Random Questions

What do people who are not obsessive ruminators do with their minds when they're not using them?

That's an honest question. I am very, very bad at turning off my swirling thoughts. Most of the time I don't mind this, because my streams of consciousness flow in all sorts of interesting directions. The result is that I am easily self-entertained, because the smallest stimulus can have me pondering indefinitely, as I drive about, stand in line, whatever. Even observing how I got from one question to another can be an intriguing exercise, if only for the suggestions of how weirdly my mind is wired.

For example:

Question: Is there a more systematic way to calculate square roots than successive approximation?

Stimulus: Trying to sleep in the backseat of my car, rather than my tent, on a camping trip. (The logic was that the seat is more padded than the ground, and I sleep in the fetal position anyway, and sleeping in the tent would involve the work of setting up and tearing down the tent.)

Thought process: Of course when you can't stretch out full length, the need to stretch your legs becomes overwhelming. So I lie in the backseat, contemplating whether to set up the tent.

But the tent I have is junior sized. I am not a serious enough camper to invest in a grown-up tent. The junior-sized tent is less long than I am tall. So, even if I got up and set up the tent, would I be able to stretch out to full length, if I lay on the diagonal?

Short answer: Yes.

But I was not satisfied with the practical, short answer. Having done the high-school geometry in my head to estimate the diagonal length of my tent floor, my mind went off on a flight of mathematical speculation and re-exploration of long-neglected terrain, including certain lacunae in my mathematical education, including the estimation of non-perfect square roots.

There must be a way calculate square roots, I reasoned, because my calculator can do it. And somebody must have programmed my calculator to do it. And they can't have programmed it to guess, check the guess, make another guess, etc., etc., etc., which is the only way I ever had at getting at square roots. Why weren't we actually taught this? I suppose by the time I was doing the kind of math that frequently involves square roots, I was also doing the kind of math that generally involved calculators. It was more important to have a sense of how exponents, etc., worked than to come up with approximate values.

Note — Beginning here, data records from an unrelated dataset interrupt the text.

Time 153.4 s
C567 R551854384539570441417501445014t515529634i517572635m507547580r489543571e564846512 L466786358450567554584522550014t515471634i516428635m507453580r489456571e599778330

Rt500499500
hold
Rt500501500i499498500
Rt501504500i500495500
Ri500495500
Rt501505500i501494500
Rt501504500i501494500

This was also the stage at which it became more and more difficult for me to track with, and remember, what was going on mathematically. I got A's in all my math classes, and 15 years later I can remember how to calculate the length of a diagonal in my head. But I have no clue about sines, cosines, and tangents, or anything at all that I learned in a full year of calculus. Math that has some kind of transparent relation to practical concerns, or else logic or philosophy continues to interest me. There are many rules of geometry that I have forgotten, but I recall enough of the basics to re-derive the rules, a la Socrates in the Meno, as needed.

I had to wait until I got home and looked it up to find the answer to my second-order question. Turns out, successive approximation is the way to calculate square roots, but there are systematic ways of going about it. Just in case anyone else was curious.

Meanwhile, my mathematical musings distracted me enough from my sore legs to derail any plans to go and actually set up the tent. Doing math in one's head, however, is not especially conducive to drifting off to sleep, so I had to change the subject before my mind could catch up with my exhausted body.

1 comments:

Sarah Conrad Sours said...

To "turn off my swirling thoughts," I have to direct them down well-worn, boring paths.

Like, "In what order will I complete the knitting projects I currently have started, and which new projects will I allow myself to start when?"

Or, "What is the ideal number of works-in-progress to have out at any one time, and where should they be placed?"

And, "How will I lay out my garden when I have infinite space to do so, and in what pattern will I rotate my crops?"

Thus my need for incessant thought is pacified, while my capacity for obsessive, deep thought is not indulged. And I can fall asleep.